Volunteers participate by running BOINC client software on their computers ('volunteer hosts', or 'hosts'). They can 'attach' each computer to any set of projects, and can control the resource fraction devoted to each project (see Figure 1).

Figure 1: BOINC volunteers can attach their hosts to any set of projects, and can assign a resource share to each project.

BOINC software includes server-side components, such as scheduler and related daemon programs that manage task distribution and collection [REF], and web-based interfaces for volunteers and project administrators. In this paper we are concerned only with the part of the BOINC software that runs on volunteer hosts.

1.2 What volunteers want

Volunteer computing requires volunteers, and that requires attracting them and keeping them happy. How can middleware contribute to this?

First, it is critical that BOINC's activity be 'invisible': that is, volunteers should not perceive processing or network slowness, exhaustion of disk space, and so forth, as a result of BOINC's activity. Volunteer hosts are mostly desktop PCs. BOINC runs scientific applications except while the host is in use (and in some cases even then).

Second, volunteers should be able to limit when and how their computing resources are used - to specify, in effect, the tradeoff between invisibility and productivity. In BOINC, volunteers can specify general preferences, including:

• The hours during which computation can be done.
• The minimum interval between periods of disk activity (this is useful for laptops whose disks spin down to conserve power).
• Whether applications should be left in memory while not executing.
• How many CPUs (on a multiprocessor system) BOINC should use.

In addition, volunteers can specify project-specific preferences for each project. These can specify, for example, to control the graphics generated by that project's applications.

Third, should have the option of seeing graphics that show what the application is doing, either in a windows or as a screensaver.

Finally, volunteers must be given credit for the work done by their hosts. BOINC has a system in which work done (a combination of computation, storage and network usage) is represented by a numeric measure, or 'credit'. This is used to display web-based leaderboards, graphs in the client GUI, and other visual forms. BOINC uses various mechanisms to ensure that credit is granted fairly.

1.3 Structure of BOINC client software

The BOINC client software consists of the following components (see Figure 2):

Figure 2: the BOINC client software structure

• Applications are project-supplied programs.
• A core client program coordinates everything. It communicates with project scheduling servers to get and report work. It uploads and downloads files. It executes applications, and acts as a CPU scheduler for them. On a multiprocess with N CPUs, it attempts to keep N applications running at once. It does preemptive round-robin scheduling among applications, so that volunteers see a variety of activity.
• The BOINC Manager provides a graphical user interface allowing volunteers to view and control computation status. For each task, it shows the fraction done and the estimated time to completion (see Figure X). It communicates with the core client through a set of remote procedure calls (GUI RPCs).
• A BOINC screensaver (if selected by the volunteers) runs when the computer is active. It normally doesn't generate screensaver graphics itself, but rather communicates with the core client, asking that one of the running applications generate full-screen graphics.
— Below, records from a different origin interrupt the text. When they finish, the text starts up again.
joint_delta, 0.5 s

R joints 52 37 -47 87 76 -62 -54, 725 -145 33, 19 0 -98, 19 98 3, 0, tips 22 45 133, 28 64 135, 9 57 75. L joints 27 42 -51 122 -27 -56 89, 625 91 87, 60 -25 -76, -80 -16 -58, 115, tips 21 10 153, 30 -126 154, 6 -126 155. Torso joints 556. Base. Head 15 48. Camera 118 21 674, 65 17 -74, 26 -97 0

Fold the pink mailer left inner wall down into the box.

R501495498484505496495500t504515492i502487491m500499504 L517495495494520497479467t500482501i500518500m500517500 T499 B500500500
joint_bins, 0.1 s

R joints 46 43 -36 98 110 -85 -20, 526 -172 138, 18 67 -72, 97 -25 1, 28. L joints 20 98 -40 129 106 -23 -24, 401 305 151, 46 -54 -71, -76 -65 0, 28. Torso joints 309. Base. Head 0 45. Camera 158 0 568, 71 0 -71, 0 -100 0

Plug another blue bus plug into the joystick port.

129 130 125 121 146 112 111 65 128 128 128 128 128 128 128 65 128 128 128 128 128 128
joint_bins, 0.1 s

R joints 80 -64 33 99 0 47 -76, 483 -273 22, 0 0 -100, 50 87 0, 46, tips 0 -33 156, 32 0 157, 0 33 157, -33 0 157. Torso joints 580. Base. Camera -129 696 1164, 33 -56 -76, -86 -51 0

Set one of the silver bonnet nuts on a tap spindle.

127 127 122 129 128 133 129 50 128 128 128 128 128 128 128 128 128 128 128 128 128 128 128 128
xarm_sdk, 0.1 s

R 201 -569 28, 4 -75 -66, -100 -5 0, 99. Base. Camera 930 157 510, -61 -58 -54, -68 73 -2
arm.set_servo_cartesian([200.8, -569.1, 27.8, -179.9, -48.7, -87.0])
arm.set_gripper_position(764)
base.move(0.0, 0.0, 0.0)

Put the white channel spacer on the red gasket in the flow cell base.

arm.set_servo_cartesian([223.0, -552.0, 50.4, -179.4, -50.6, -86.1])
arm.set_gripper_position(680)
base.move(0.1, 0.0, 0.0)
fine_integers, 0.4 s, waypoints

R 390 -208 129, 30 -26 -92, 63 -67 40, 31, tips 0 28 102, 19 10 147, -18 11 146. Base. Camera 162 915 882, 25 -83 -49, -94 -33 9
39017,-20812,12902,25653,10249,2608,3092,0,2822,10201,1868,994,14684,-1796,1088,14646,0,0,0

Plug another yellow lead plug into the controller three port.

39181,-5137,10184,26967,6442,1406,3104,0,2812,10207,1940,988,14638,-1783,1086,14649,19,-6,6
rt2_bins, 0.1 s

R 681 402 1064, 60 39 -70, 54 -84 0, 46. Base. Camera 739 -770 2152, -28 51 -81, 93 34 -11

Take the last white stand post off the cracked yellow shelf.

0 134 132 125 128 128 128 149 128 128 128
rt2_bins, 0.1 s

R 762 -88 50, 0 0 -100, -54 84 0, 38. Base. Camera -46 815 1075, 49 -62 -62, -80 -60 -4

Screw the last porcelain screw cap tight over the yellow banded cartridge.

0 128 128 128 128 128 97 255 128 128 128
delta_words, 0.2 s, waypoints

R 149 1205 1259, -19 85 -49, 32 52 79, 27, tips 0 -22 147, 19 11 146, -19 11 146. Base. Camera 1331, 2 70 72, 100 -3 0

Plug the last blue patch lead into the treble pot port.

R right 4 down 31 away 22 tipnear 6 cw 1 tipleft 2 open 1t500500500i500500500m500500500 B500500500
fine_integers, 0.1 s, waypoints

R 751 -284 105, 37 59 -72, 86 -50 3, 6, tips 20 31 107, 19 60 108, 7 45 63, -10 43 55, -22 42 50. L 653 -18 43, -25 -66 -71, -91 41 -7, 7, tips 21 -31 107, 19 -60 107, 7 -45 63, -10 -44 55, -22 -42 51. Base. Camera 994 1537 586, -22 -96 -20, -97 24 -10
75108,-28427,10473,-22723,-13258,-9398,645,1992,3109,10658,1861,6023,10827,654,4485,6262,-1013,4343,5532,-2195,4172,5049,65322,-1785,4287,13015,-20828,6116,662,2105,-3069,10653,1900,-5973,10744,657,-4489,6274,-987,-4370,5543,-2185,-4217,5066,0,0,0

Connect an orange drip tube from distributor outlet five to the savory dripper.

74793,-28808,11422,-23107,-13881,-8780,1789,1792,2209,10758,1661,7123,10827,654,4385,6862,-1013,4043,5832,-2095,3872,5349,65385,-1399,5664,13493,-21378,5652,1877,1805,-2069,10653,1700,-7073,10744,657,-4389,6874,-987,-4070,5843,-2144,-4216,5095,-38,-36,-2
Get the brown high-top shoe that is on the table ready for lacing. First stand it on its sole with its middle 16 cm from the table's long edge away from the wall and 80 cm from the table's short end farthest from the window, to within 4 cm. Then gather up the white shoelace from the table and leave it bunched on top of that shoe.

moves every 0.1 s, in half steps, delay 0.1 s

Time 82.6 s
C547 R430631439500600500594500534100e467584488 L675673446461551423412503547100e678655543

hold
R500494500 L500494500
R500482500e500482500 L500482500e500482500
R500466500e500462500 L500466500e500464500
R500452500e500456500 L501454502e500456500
1.4 The BOINC runtime system

BOINC provides an Application Programming Interface (API) that provides functions such as process management, checkpoint/restart support, and file access. These functions are implemented by a runtime system consisting of a library that is linked with applications, together with code in the BOINC core client that interacts with this library.

BOINC's application runtime system corresponds to analogous layers of systems for batch processing, distributed computing, and Grid computing. However, BOINC has several types of requirements that differ from those of other systems:

• BOINC must give volunteers what they want: it must compute as invisibly as possible, respect the volunteers's preferences, show graphics if needed, and show information such as credit and fraction done.
• BOINC must handle applications that differ along many axes. Some consist of a single process, while others are a pipeline of programs sequenced by a separate coordinator. Some are legacy FORTRAN programs, others are newly-written C++. Some involve tasks that take only a few CPU seconds, while others use several months per task. Some applications are not CPU-intensive, and must be scheduled accordingly.
• BOINC seeks to support as many platforms as possible. It runs on operating systems (such as Windows, OS/2 and Unix) that have differing primitives for process creation, control and communication.
• Volunteer hosts are unmanaged. BOINC must recover from all failure situations without user involvement.

This paper

2. Process and IPC structure

2.1 Shared-memory message-passing

The central design decision in the implementation of the BOINC API is: how should the core client interact with applications? Operating systems offer a variety of mechanisms for interprocess communication, process control, and synchronization. For example, POSIX-compliant systems such as Linux [REF] have signals, semaphores, and pipes. Windows has mutexes, messages, and various system calls for process and thread control.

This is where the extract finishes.